Carlos Jose Roca (born 4 September 1984) is an English football midfielder who played in the Football League for Oldham Athletic.

==Career==
Roca started his playing career at Oldham Athletic, and made his senior debut in August 2003 in the Division Two defeat at home to Brighton & Hove Albion. After manager Iain Dowie moved on to Crystal Palace, Roca played little first-team football. He was released at the end of the season, and moved on to Carlisle United working under Paul Simpson. Roca played regularly at first, but was unable to force his way back into the first team after a knee injury. He spent time on loan at fellow Conference club Northwich Victoria, and after Carlisle won promotion back to the Football League, he was released.

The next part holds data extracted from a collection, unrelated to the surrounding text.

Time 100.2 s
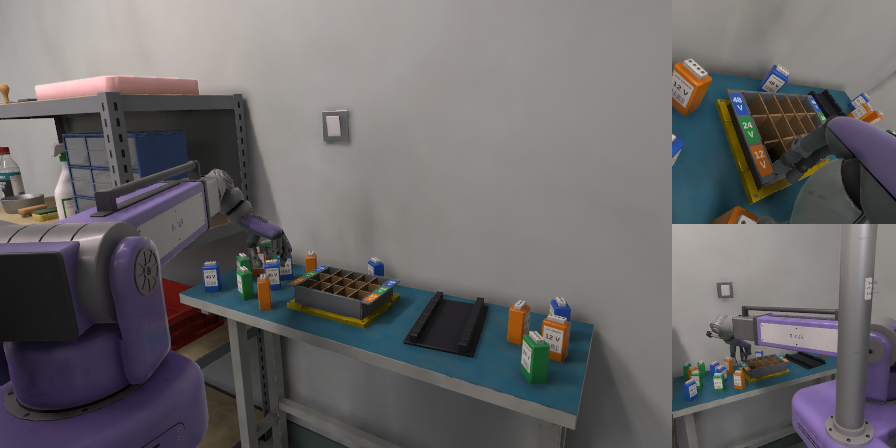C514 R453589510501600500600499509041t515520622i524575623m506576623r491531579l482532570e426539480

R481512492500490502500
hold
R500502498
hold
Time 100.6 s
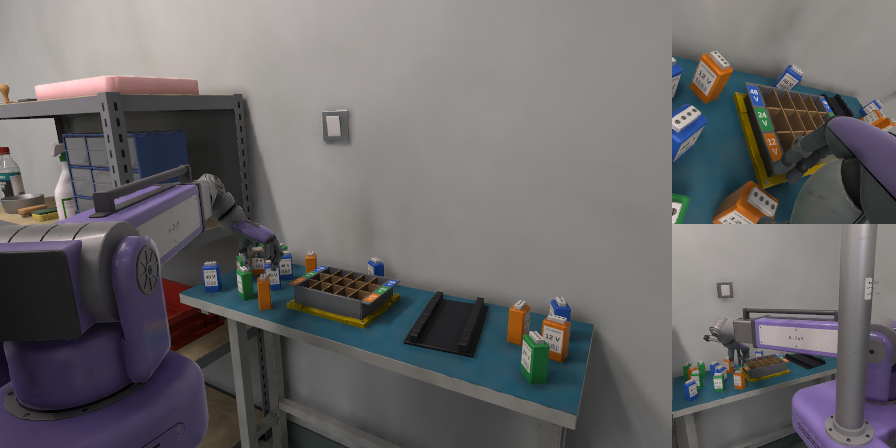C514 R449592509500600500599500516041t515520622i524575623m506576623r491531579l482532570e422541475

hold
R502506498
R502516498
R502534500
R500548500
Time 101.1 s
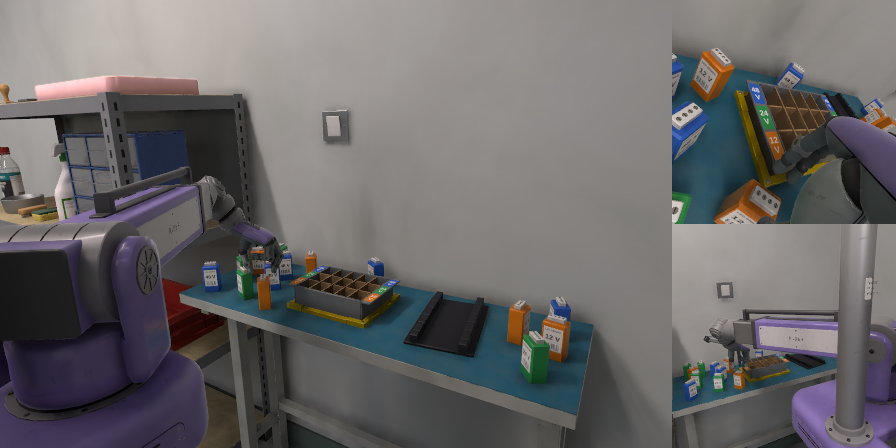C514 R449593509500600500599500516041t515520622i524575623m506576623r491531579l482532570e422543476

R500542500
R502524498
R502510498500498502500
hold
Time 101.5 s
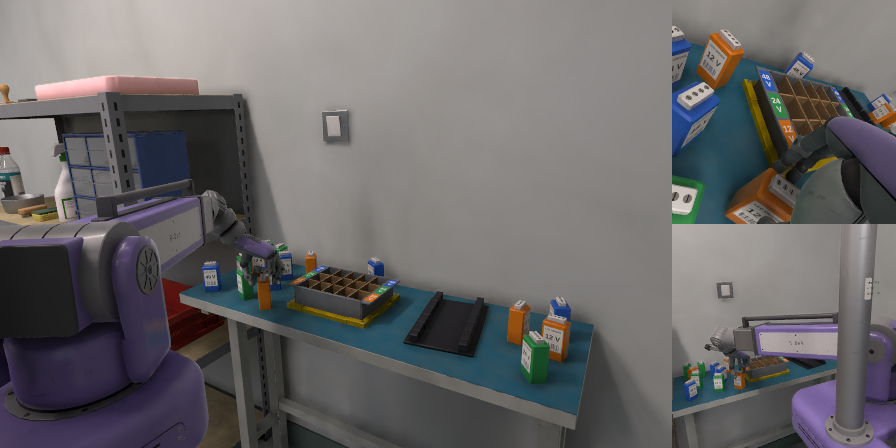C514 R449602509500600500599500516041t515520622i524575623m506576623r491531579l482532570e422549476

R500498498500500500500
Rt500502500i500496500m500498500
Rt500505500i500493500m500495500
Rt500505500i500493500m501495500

He then joined Northwich on a permanent contract, and helped them win the 2005–06 Conference North title and reach the semi-final of the 2006–07 FA Trophy. Transfer-listed in July 2007, he was expected to join Droylsden but instead signed for Stalybridge Celtic. He moved on to Altrincham before the end of the season, and then joined FC United of Manchester. Roca spent five years at FC United, making over 200 appearances for the club in all competitions. After a brief spell at Chorley, he spent the second half of the 2013–14 season in the Welsh Premier League with Rhyl.

As of 2019, Roca was managing director of Pro Football Academy, a football coaching and services provider that won the New Business of the Year Award at the 2019 Lloyds Bank National Business Awards.

==Personal life==
Born in England, Roca is of Spanish descent through his father who is from Palma de Mallorca.